Terms
Shutting off = black screen, PC still on (people on Discord can still hear me, keyboard still works), card's light turns from blue to red.
Black screen = same as "Shutting off".
Reseat = get the component out of the motherboard and place it back where it was
Context before this started happening:
In a single day (11 September 2024):
- I updated the Adrenalin version from 23.11.1 to the latest one 24.1.1;
- Windows updated from 19045.4842 to 19045.4894;
- Installed a newly bought M2 SSD next to the PCie card. In order to install the M2, I had to reseat the card (because I needed space for my fingers to catch the plastic clip that holds the M2)
Components
Motherboard: B550M DS3H
BIOS version: F1 now (latest before windows reinstall I think)
CPU: AMD Ryzen 7 5800X
GPU: XFX AMD Radeon™ RX 580 GTS XXX Edition 8GB
RAMs: 32GB = 1x Kingston FURY Beast, 16GB DDR4, 3600MHz CL18 + 1x Corsair Vengeance RGB Pro 16GB (1x16GB), DDR4, 3600MHz, CL18, 1.35V
Power Supply: Seasonic S12II-620 Bronze 620W
Monitors: Dell 27' 4K UHD USB-C Monitor - S2722QC linked with a normal HDMI cable and LED VA AOC 23.6", FHD, 165Hz, 1ms, FreeSync2, FrameLess, HDMI, DisplayPort, Pivot, C24G2U/BK linked with a normal DisplayPort cable
Symptoms:
In the night of 11 September I had the first black screen on both monitors.
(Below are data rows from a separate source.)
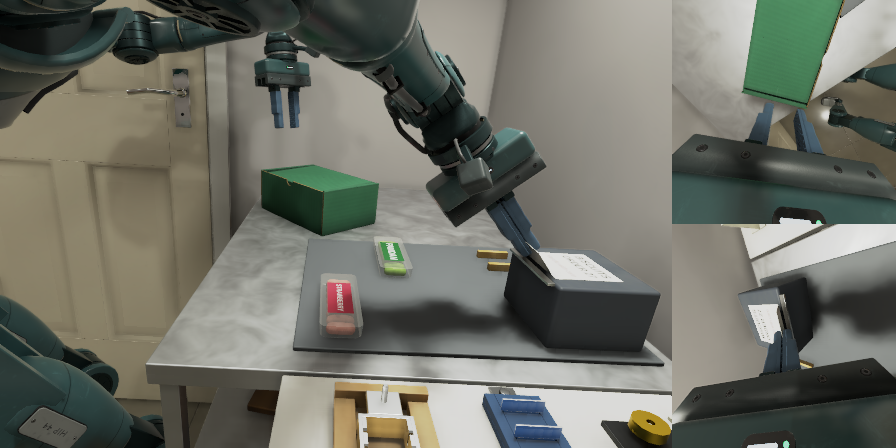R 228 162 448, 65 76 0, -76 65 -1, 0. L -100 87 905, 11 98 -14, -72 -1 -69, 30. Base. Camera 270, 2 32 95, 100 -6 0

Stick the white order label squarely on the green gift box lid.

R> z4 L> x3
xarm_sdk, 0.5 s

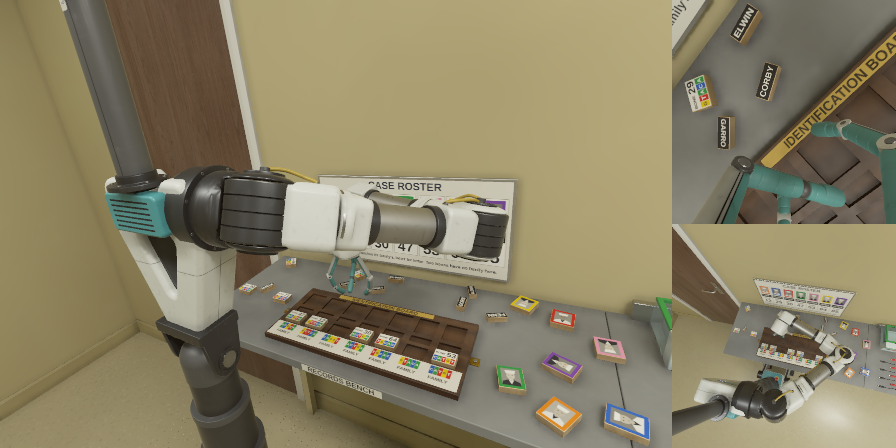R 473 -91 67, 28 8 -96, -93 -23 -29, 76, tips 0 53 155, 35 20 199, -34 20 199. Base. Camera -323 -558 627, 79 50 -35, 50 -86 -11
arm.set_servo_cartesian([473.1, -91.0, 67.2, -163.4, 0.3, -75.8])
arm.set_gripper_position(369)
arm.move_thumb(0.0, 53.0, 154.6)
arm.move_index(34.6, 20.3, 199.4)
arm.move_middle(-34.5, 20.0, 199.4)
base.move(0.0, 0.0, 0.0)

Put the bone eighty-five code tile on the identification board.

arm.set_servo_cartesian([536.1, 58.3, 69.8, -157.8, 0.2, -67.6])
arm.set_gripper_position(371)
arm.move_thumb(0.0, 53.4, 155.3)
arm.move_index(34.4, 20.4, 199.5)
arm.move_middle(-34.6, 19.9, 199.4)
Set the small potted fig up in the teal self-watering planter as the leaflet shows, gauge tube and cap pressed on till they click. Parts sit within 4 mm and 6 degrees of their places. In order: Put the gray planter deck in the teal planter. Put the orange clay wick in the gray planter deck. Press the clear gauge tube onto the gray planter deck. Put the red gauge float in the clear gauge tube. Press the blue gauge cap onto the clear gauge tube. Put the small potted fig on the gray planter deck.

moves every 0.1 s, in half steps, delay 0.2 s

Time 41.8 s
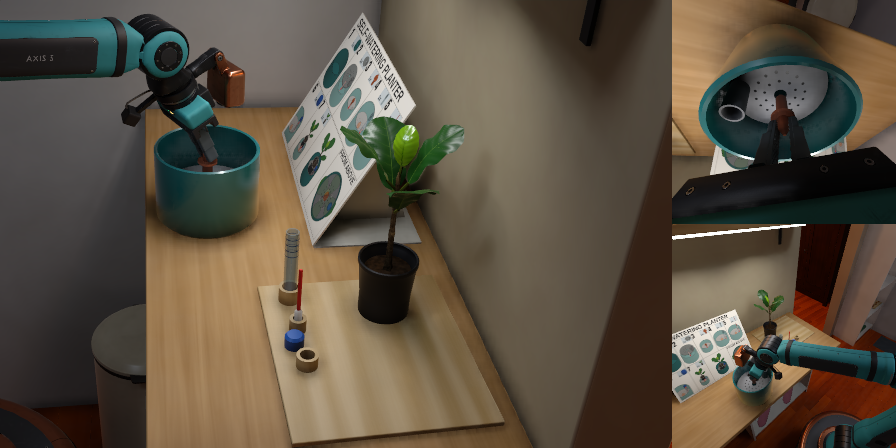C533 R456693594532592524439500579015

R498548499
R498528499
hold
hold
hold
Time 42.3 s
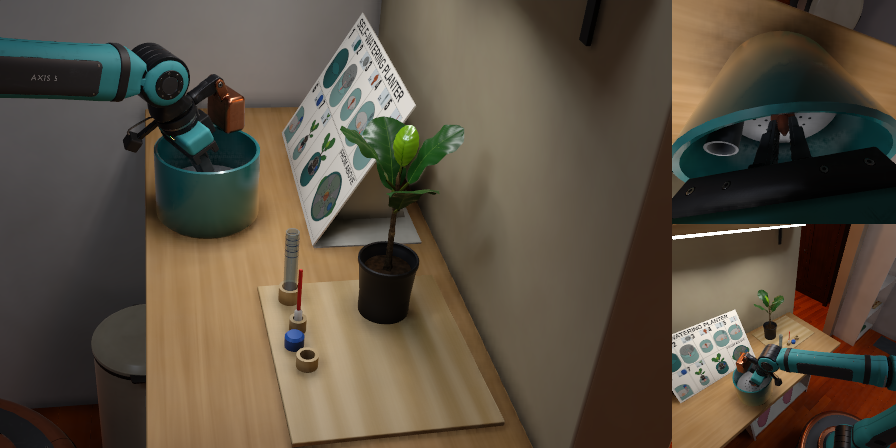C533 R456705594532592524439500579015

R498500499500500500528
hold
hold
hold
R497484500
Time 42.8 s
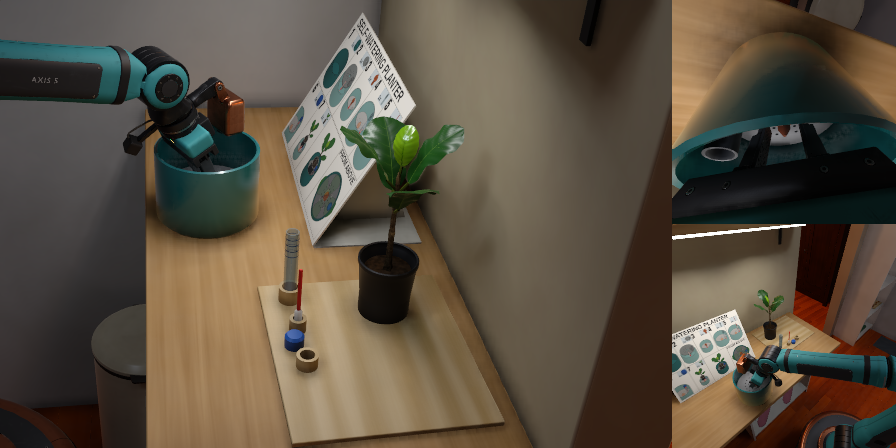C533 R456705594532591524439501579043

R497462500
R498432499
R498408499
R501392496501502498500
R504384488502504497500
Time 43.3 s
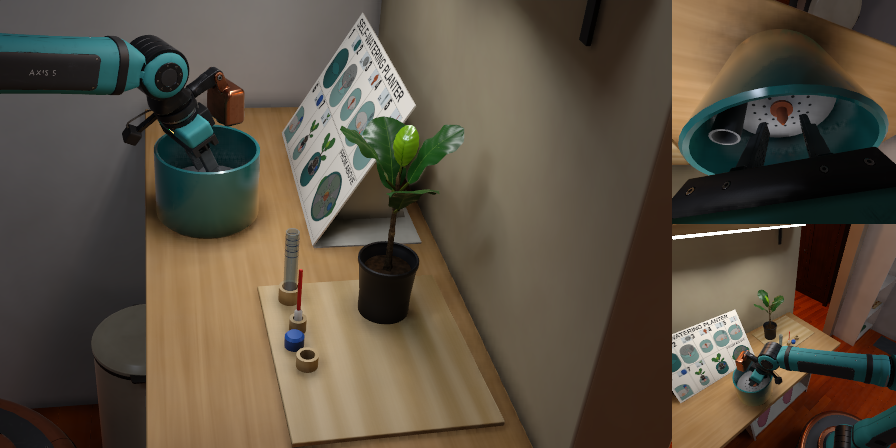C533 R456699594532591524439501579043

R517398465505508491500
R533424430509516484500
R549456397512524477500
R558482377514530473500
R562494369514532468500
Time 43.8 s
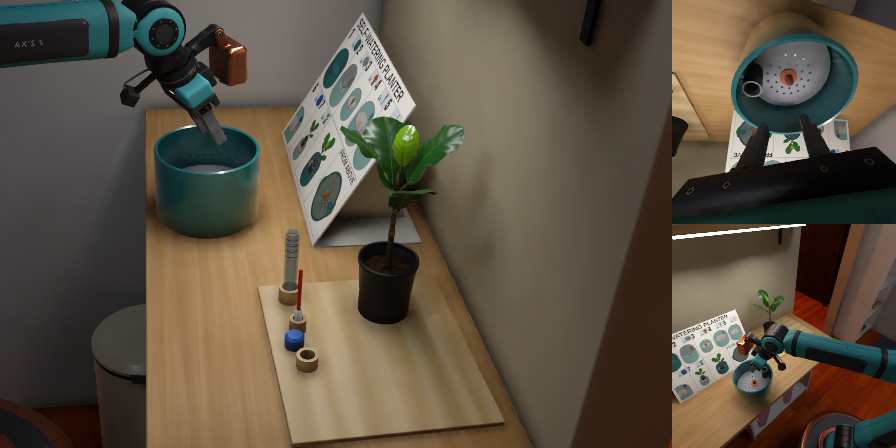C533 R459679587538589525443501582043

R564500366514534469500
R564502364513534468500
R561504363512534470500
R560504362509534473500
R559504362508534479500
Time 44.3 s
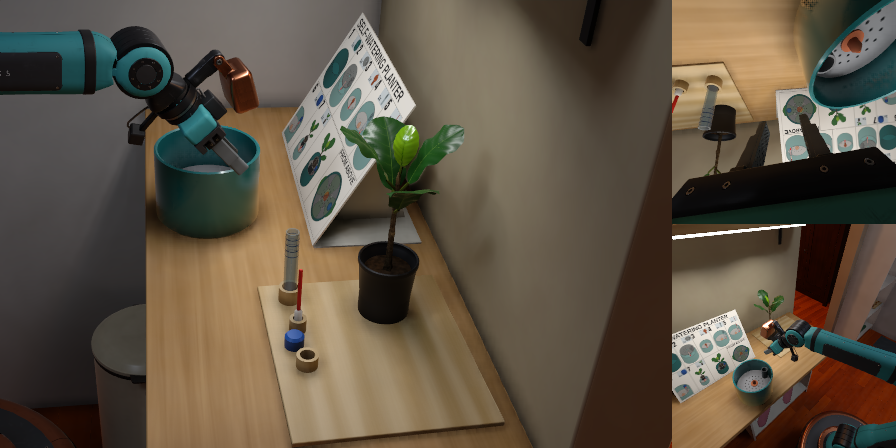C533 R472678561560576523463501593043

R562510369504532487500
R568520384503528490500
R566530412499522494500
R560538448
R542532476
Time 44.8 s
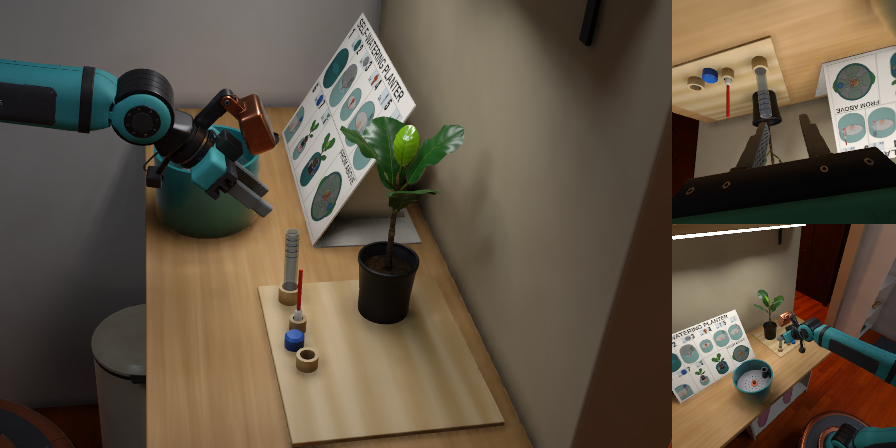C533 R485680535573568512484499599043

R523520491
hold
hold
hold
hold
It was just before going to bed so I didn't pay too much attention to it. Next day I started the PC and it worked. Next few days this repeated - one black screen per day - restart would fix it (didn't pay attention to the GPU light if it was red or blue).
Days go on and the GPU started shutting off more frequently up to being able to have the PC on for about 30-40minutes until a black screen hit - and a restart would not fix it as the GPU light was staying red - so I had to reseat it and interchange the PCie power supply cords to try and get the blue light again (aka use the PC).
The AOC would not show any error, the Dell would always show "no HDMI found, going into sleep mode".
I tried to
- Upgrade to Windows 11
- Downgrade to 19045.4842 and 13.11.1
- Reinstall Windows (only the C partition)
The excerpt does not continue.